Enticed by the strong recommendation from some of you, I bought the iPad version of TIS-100p last Sunday and… I can’t put it down!
It is very challenging, but so much fun. I find it very satisfying to solve each puzzle and then go back and try to optimize it for cycle, node, or instruction counts.
The best part is that – to me – it’s very close to home: it is similar to the micro-optimization work I normally have to do in my own games framework and programs (in Assembly, of course) – and just like those, it’s all for fun so it never feels like work!
Moreover, it gives me that same WarGames feeling of finding something you are not supposed to have and trying to figure it out by sheer cleverness and experimentation.
No kidding, it took me about 30 minutes of staring at the stupid interface, pushing buttons around and reading and re-reading the manual over and over just to figure out how to start the darn thing. I was even tempted to go online to search for hints on what to do (but I didn’t). Eventually I stumbled upon the solution to the first puzzle and from then on… boy, I couldn’t let go!
I would be interested in seeing other people’s solutions to the puzzles and sharing mine to whomever is interested. I can’t really tell how good my solutions rank, since I have nothing to compare against. I’m not that clever in any case, so I could stand to learn techniques from others.

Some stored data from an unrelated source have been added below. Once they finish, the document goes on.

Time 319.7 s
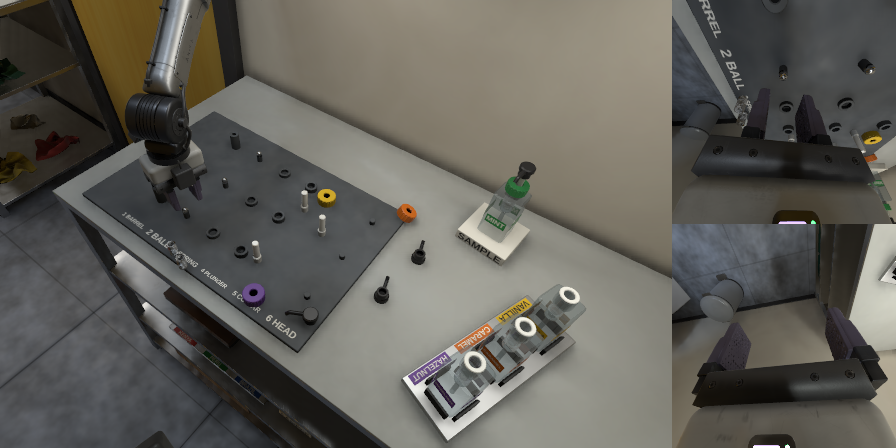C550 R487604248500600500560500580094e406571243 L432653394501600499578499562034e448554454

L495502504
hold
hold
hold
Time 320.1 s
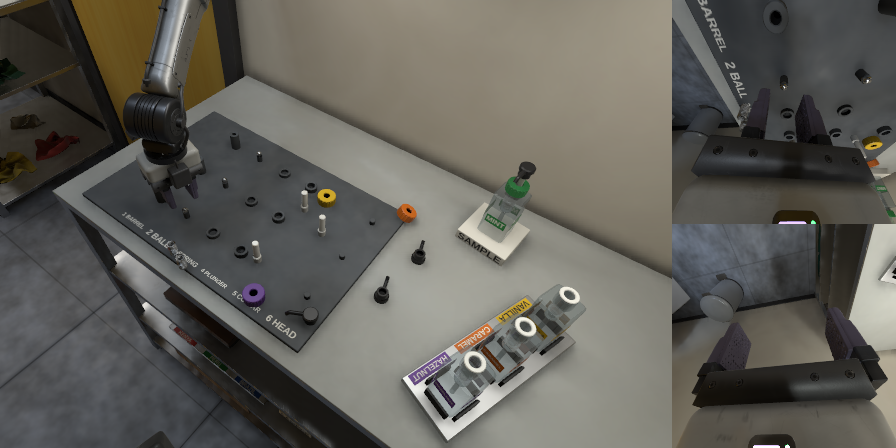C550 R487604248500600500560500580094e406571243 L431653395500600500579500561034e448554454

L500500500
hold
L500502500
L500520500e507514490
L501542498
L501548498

To start the ball rolling, below is my solution to the Signal Edge Detector problem, which I just completed this morning. On my first iteration, with pure brute force, I managed a “respectable” (pshaw!) 343 cycles. By the third try, I got it down to 216 and reduced the node count. Whether that’s pretty good or lame, I can’t tell. It’s pretty neat, though!
I’m playing the TIS-100 version on Steam and I can get rough statistics about other players’ achievements. I always optimize for cycles, regardless of the number of nodes or instructions. This unfortunately means that I loose “elegance”, which is something that I would like to preserve, but in TIS-100 you often have to sacrifice it if you want a faster code.
These are the statistics about my Signal Edge Detector solution, the little arrow shows roughly where my result stays among the results of other players.
At first I tried something similar to your solution, using the BAK register, but I wasn’t very happy with the results because I wanted to get rid of SWP/SAV instructions and more importantly I wasn’t using parallelization, which is an extremely important technique in TIS-100 to get faster code. So I used one core to divide the work between two other cores.
The sequence of inputs ABCDE is divided in a way that a first core computes the difference between AB, the second code the difference between BC, the first core the difference between CD and so on… in this way they don’t need to use the BAK register because they directly get the numbers to compare.
The main advantage of this design is that it can be parallelized even further, if you want. I could divide the work between three cores, for example. But I stopped at two because I got an acceptable result and because I “understood the logic” of how to optimize it even more. In these cases to me the puzzle is “solved” and I prefer to jump to the next task. But I’ll probably run a new cycle of optimizations after I will complete all the tasks.
It’s a very good result for this kind of approach. You should be able to easily go under 200 cycles parallelizing it even further.
My design is very different and it uses a lot more instructions per node: it’s a decision that will pay off only when I will copy the code to several other nodes.
There are also some solutions that make sense in my case but probably not in your current design. For example, I saved quite an amount of cycles getting rid of the “neg”. I’m not sure that it would be beneficial in your case, though.
To explain why I find parallelization a boring activity, I just copied my main code to more cores and I easily got 133 cycles, even if I didn’t use all the available cores.
I find it interesting to design an algorithm that has to take advantage of parallelization, but after I have found what it seems to me a good theoretical solution, the goal of reducing the cycles becomes trivial, because all you have to do is to copy-and-paste the same code to several cores and manage the flow of the input data.